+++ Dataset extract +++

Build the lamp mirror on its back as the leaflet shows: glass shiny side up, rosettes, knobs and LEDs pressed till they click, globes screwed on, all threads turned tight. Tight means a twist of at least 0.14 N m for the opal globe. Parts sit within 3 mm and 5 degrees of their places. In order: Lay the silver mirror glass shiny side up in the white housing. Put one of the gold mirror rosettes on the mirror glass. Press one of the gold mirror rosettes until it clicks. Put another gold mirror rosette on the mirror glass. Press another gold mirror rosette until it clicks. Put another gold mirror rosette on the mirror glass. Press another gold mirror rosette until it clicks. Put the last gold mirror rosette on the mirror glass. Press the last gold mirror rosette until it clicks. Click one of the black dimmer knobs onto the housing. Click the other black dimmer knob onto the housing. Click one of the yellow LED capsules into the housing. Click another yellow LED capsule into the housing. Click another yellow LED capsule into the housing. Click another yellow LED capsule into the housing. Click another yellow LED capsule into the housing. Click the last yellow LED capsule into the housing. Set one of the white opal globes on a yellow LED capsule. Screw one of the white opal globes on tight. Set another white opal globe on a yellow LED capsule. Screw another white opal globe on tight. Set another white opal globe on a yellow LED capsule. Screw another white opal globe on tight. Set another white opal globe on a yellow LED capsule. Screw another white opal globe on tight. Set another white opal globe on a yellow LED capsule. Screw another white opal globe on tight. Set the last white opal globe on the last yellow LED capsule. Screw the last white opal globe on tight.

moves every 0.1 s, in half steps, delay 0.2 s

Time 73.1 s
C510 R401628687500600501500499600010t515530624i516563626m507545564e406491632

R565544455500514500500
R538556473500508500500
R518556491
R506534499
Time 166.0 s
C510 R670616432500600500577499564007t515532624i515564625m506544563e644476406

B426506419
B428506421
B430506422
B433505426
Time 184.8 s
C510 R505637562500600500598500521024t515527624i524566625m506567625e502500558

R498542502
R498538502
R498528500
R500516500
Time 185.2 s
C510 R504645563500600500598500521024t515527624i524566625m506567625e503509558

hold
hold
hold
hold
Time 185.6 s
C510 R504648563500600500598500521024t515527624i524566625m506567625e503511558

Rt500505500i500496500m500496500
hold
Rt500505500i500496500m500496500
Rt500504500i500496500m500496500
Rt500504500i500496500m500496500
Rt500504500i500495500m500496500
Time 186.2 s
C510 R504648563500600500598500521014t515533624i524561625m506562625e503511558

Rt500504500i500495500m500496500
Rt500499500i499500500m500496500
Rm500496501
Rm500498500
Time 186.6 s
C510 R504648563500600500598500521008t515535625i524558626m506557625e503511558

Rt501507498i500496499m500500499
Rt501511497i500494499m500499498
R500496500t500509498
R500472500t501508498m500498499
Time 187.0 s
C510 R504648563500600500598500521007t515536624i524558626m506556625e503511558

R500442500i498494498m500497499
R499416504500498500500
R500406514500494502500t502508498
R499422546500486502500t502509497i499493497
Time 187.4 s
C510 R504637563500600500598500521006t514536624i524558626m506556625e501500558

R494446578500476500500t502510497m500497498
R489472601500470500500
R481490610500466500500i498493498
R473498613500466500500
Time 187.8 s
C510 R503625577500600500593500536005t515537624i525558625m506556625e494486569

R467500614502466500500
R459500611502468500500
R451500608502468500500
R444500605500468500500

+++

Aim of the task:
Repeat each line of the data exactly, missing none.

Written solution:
Build the lamp mirror on its back as the leaflet shows: glass shiny side up, rosettes, knobs and LEDs pressed till they click, globes screwed on, all threads turned tight. Tight means a twist of at least 0.14 N m for the opal globe. Parts sit within 3 mm and 5 degrees of their places. In order: Lay the silver mirror glass shiny side up in the white housing. Put one of the gold mirror rosettes on the mirror glass. Press one of the gold mirror rosettes until it clicks. Put another gold mirror rosette on the mirror glass. Press another gold mirror rosette until it clicks. Put another gold mirror rosette on the mirror glass. Press another gold mirror rosette until it clicks. Put the last gold mirror rosette on the mirror glass. Press the last gold mirror rosette until it clicks. Click one of the black dimmer knobs onto the housing. Click the other black dimmer knob onto the housing. Click one of the yellow LED capsules into the housing. Click another yellow LED capsule into the housing. Click another yellow LED capsule into the housing. Click another yellow LED capsule into the housing. Click another yellow LED capsule into the housing. Click the last yellow LED capsule into the housing. Set one of the white opal globes on a yellow LED capsule. Screw one of the white opal globes on tight. Set another white opal globe on a yellow LED capsule. Screw another white opal globe on tight. Set another white opal globe on a yellow LED capsule. Screw another white opal globe on tight. Set another white opal globe on a yellow LED capsule. Screw another white opal globe on tight. Set another white opal globe on a yellow LED capsule. Screw another white opal globe on tight. Set the last white opal globe on the last yellow LED capsule. Screw the last white opal globe on tight.

moves every 0.1 s, in half steps, delay 0.2 s

Time 73.1 s
C510 R401628687500600501500499600010t515530624i516563626m507545564e406491632

R565544455500514500500
R538556473500508500500
R518556491
R506534499
Time 166.0 s
C510 R670616432500600500577499564007t515532624i515564625m506544563e644476406

B426506419
B428506421
B430506422
B433505426
Time 184.8 s
C510 R505637562500600500598500521024t515527624i524566625m506567625e502500558

R498542502
R498538502
R498528500
R500516500
Time 185.2 s
C510 R504645563500600500598500521024t515527624i524566625m506567625e503509558

hold
hold
hold
hold
Time 185.6 s
C510 R504648563500600500598500521024t515527624i524566625m506567625e503511558

Rt500505500i500496500m500496500
hold
Rt500505500i500496500m500496500
Rt500504500i500496500m500496500
Rt500504500i500496500m500496500
Rt500504500i500495500m500496500
Time 186.2 s
C510 R504648563500600500598500521014t515533624i524561625m506562625e503511558

Rt500504500i500495500m500496500
Rt500499500i499500500m500496500
Rm500496501
Rm500498500
Time 186.6 s
C510 R504648563500600500598500521008t515535625i524558626m506557625e503511558

Rt501507498i500496499m500500499
Rt501511497i500494499m500499498
R500496500t500509498
R500472500t501508498m500498499
Time 187.0 s
C510 R504648563500600500598500521007t515536624i524558626m506556625e503511558

R500442500i498494498m500497499
R499416504500498500500
R500406514500494502500t502508498
R499422546500486502500t502509497i499493497
Time 187.4 s
C510 R504637563500600500598500521006t514536624i524558626m506556625e501500558

R494446578500476500500t502510497m500497498
R489472601500470500500
R481490610500466500500i498493498
R473498613500466500500
Time 187.8 s
C510 R503625577500600500593500536005t515537624i525558625m506556625e494486569

R467500614502466500500
R459500611502468500500
R451500608502468500500
R444500605500468500500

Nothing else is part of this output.